The social-networking giant Thursday unveiled Facebook Home, a customized homescreen for Android smartphones. Facebook Home highlights all things Facebook - a dream come true for anyone who loves the social media tool.

In Zuckerberg's words:

    "We are not building a phone. We are not building an operating system. We are building something that is bigger than an app. We want to shift people's focus on phones away from apps and towards content. I think this can start to be a change in the relationship we have with these computing devices."

Basically, Facebook Home brings all of the social network's services under one spot reached through the phone's operating system.

After downloading Facebook Home to an Android Phone, a user will be able to get things like Instagram, Facebook Messenger, Facebook Camera, Facebook News Feed, updates and posts all on the mobile device's homescreen.

At the core of the interface is a feature dubbed Cover Feed. This allows a user to seamlessly move through links, photos and status updates. Double tapping anything that floats by to "like" it highlights how Facebook efficiently assimilates its features into Android.

Facebook Home will be available as a download in Google's Play store to select devices including Samsung's Galaxy S III and Galaxy S4 and the HTC One X starting April 12. The goal is to update the app every month, adding more features and support for more devices.

A new HTC phone, HTC First, will be available April 12, and come with the Facebook software preloaded.

Is Facebook Home Good for Facebook Stock?

Investors must have liked something they heard: Facebook stock rallied Thursday to its highest point since mid-March.

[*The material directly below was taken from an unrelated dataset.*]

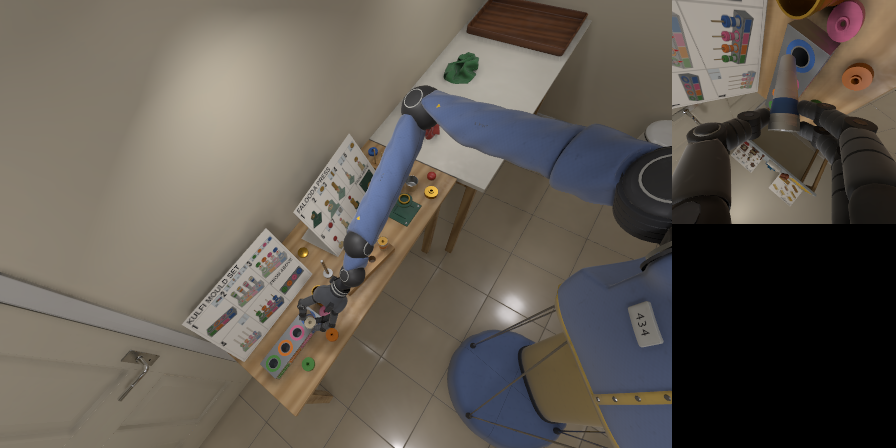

If the company had instead announced a Facebook phone instead of the new Home feature, it's likely investors would have bailed. Zuckerberg has repeatedly said he had no aspirations of creating a Facebook phone, and even tried one before with no success.

The problem is, Facebook Home might not be much better.

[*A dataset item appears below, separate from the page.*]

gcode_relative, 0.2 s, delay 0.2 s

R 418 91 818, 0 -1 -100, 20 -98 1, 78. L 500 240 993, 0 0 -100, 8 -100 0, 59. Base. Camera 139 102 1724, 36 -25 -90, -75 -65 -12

"It's best characterized as an experiment," Jan Dawson, chief telecoms analysts at research and consultancy firm Ovum, told The Wall Street Journal.

"It's potentially a big deal," he said, but only if Facebook users really do want this software.

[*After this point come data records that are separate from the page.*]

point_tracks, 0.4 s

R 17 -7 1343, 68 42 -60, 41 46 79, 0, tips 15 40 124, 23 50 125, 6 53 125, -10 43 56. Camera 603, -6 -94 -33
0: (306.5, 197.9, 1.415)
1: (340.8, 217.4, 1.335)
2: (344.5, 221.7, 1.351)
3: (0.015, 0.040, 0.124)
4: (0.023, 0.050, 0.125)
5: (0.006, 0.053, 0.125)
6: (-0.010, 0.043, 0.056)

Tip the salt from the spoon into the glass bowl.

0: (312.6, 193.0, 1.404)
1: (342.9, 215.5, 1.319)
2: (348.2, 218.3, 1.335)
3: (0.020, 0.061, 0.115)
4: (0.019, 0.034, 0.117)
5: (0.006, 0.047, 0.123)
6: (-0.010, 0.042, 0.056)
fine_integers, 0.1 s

The motive for Facebook Home is clear. Facebook wants to grab hold of more mobile users' time, to provide more mobile ad revenue. Some 67% of American adults are Facebook users, more than half accessing the site from mobile devices.

But according to recent data from the Pew Research Center, Facebook's user numbers are declining: 61% of current Facebook users say they have taken a break from the site, while 20% have broken off completely from the site. Reasons include time constraints, lack of compelling content and concerns they were spending too much time on the site.

It's unlikely Facebook Home is popular enough to get investors to support the stock long-term. While there might be short-term boosts to Facebook, and some trading opportunities for quick profits, the company still needs solid earnings for an extended period of time to prove it's a stock worth holding.

Facebook stock closed at $27.06 Thursday, up 3.09% for the day and 29% below its IPO price.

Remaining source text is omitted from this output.